O conflito, que irrompeu em meados de abril de 2023, opõe as Forças Armadas regulares (SAF) às forças paramilitares Rapid Support Forces (RSF). Trata-se de uma luta pelo controle político e territorial que tem transformado em palco de deslocamento e violência grandes porções do país, cujo território é quase quatro vezes o da França. No terreno educacional, a consequência é direta: muitas escolas foram danificadas pela ação bélica ou convertidas em abrigos temporários para civis deslocados.
Em paralelo às violações contra a infraestrutura escolar, a Corte Penal Internacional (CPI) e agências humanitárias denunciam crimes de grande gravidade em regiões como o Darfur — entre eles execuções sumárias, estupros utilizados como arma de guerra e perseguições de base étnica — que dificultam ainda mais a retomada de uma vida escolar normal.
Inger Asing, diretora da Save the Children, adverte que, sem um esforço internacional coordenado e investimentos maciços no setor educativo, a comunidade global corre o risco de condenar uma geração inteira a um futuro marcado pela violência e pela marginalização. A magnitude do problema agrava-se pela crise alimentar: o Programa Mundial de Alimentos aponta que cerca de 21 milhões de pessoas enfrentam insegurança alimentar aguda, reduzindo a capacidade das famílias de priorizar a educação.
Do ponto de vista estratégico, estamos diante de um «movimento decisivo no tabuleiro» da estabilidade regional. A educação é um dos alicerces frágeis da diplomacia e da reconstrução pós‑conflito; seu colapso implica um redesenho de fronteiras invisíveis — sociais e económicas — que poderão perdurar por décadas. A paralisação escolar prolongada alimenta bolsones de recrutável desespero, erosão de competências técnicas e enfraquecimento das instituições estatais.
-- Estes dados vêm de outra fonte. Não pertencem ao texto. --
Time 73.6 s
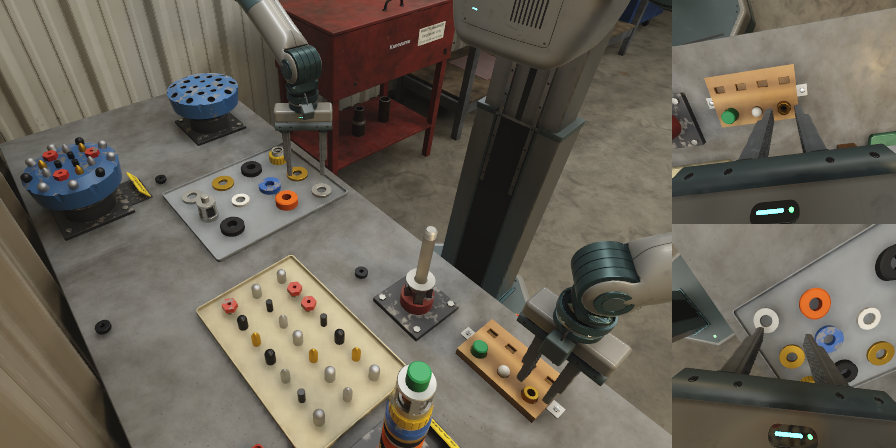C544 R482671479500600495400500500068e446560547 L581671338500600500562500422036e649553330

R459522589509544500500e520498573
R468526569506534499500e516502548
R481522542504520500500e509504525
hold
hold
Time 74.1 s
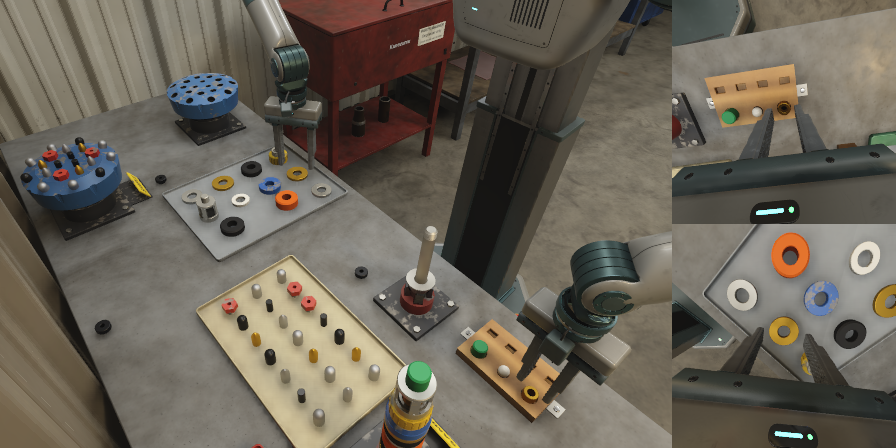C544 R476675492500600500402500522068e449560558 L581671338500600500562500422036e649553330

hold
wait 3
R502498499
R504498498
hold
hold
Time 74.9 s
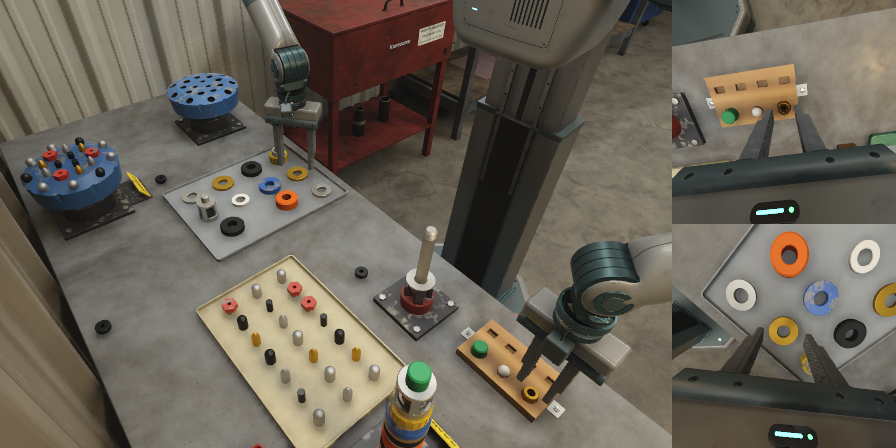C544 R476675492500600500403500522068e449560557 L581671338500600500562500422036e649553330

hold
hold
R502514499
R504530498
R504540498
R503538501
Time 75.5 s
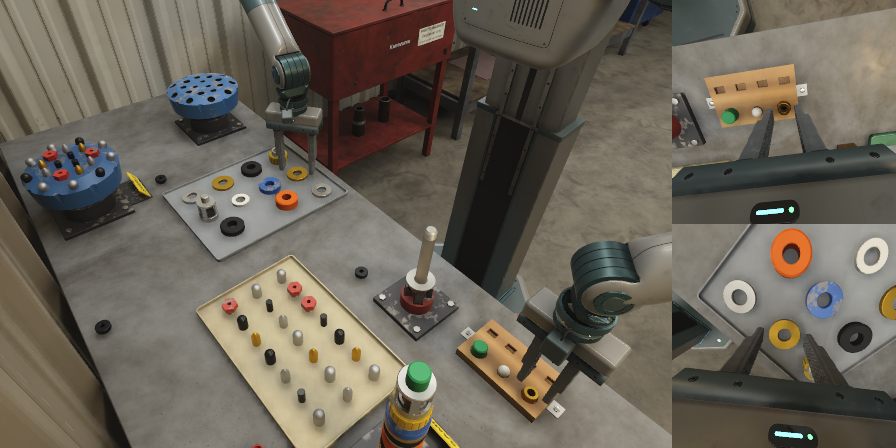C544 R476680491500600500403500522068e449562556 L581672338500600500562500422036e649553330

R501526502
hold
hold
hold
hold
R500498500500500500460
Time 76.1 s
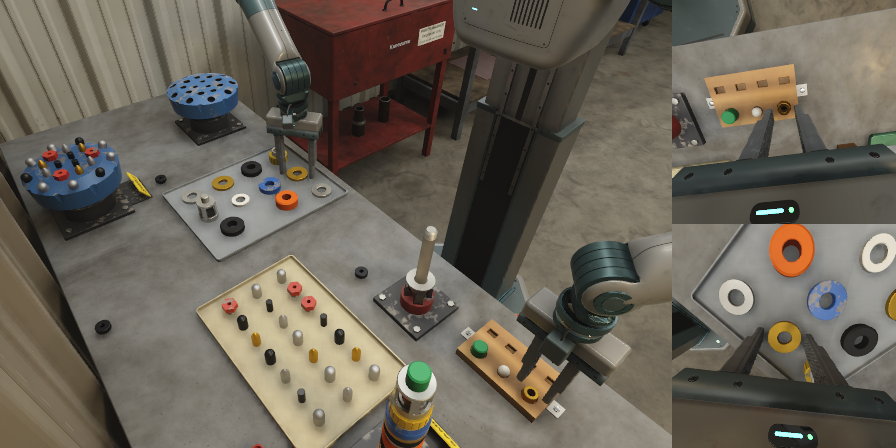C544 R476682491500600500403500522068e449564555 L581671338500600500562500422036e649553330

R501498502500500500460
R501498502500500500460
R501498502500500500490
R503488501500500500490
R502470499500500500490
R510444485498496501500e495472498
As soluções exigem, portanto, um duplo enfoque: proteção imediata das infraestruturas escolares e reabilitação pedagógica sustentada. Medidas práticas incluem corredores seguros para o retorno às aulas, reabilitação de edifícios, apoio psicossocial e programas de recuperação curricular para mitigar os déficits acumulados. No nível diplomático, é necessária pressão internacional contínua para cessar as hostilidades e garantir acesso humanitário irrestrito.
Como analista diplomático, insisto que a resposta não pode ser fragmentária. Intervenções pontuais seriam meros paliativos num tabuleiro onde os movimentos dos atores armados são calculados e persistentes. Sem uma estratégia integradora que combine segurança, ajuda humanitária e reconstrução educativa, o Sudão arrisca transformar uma crise temporal numa transformação estrutural profunda do seu tecido social.
Em suma, a situação das escolas no Sudão é um indicador-chave da tectônica de poder em curso: a proteção da infância e da educação não é apenas uma obrigação humanitária, é uma peça central na recomposição da paz e da ordem civil. A comunidade internacional dispõe ainda de janelas de ação; a remoção dessa janela significará que uma geração terá sido perdida no silêncio das salas vazias.